We succeeded in conceptualizing an ergonomic and functional amputated stump-to-prosthesis interface device and charging station, at the scale of a prototype. We thought about its future design at an industrial scale. We also succeeded in modeling in 3D the entirety of the components of our device and of its charging station. We integrated a pragmatic and rapid quarter turn system for the osseointegrated stem so that patients are capable of putting on and taking off the device with ease.


We printed scale models using stereolithographic techniques. The thickness of the device's shell was first too substantial, which caused polymerization problems and tension between the two shells. We took into account those results, reduced the thickness and 3D-printed again the models, gaining in precision and lightness (-25% of the total weight).


The electronic schematics for the induction charging system, as well as the LED loop, allowing the visualization of charging and synchronizing of the device was also added to the device. The electronic parts are perfectly fitted into the 3D-printed device, and the charging system is totally operational.


We conceived a usage scenario, as well as a smartphone application.
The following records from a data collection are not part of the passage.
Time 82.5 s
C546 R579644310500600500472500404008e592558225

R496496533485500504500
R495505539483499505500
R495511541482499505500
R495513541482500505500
To conclude, we tried to think of all the aspects of our device, from security, to manufacture, and ergonomy. We demonstrated a complete approach of product design incorporating a synthetic biology solution to nerve growth and biofilm infections in prostheses.

ENTREPRENEURSHIP

We successfully realized a study target market analysis, allowing us to visualize the population NeuronArch was aiming at and its evolution over the coming years.


We studied and analyzed our possible competitors, such as Ossur, Integrum, Ottobock, etc. and analyzed our advantages compared to them. We designed a marketing plan, showed our sales plan and communication strategy. We also talked about our current (and possible future) sponsors and collaborators, as well as the crowdfunding.


We also showed how we managed our budget during this iGEM competition to bring all 19 team members and 4 coaches to Boston in addition to our lab expenses, and how we plan to budget in the future.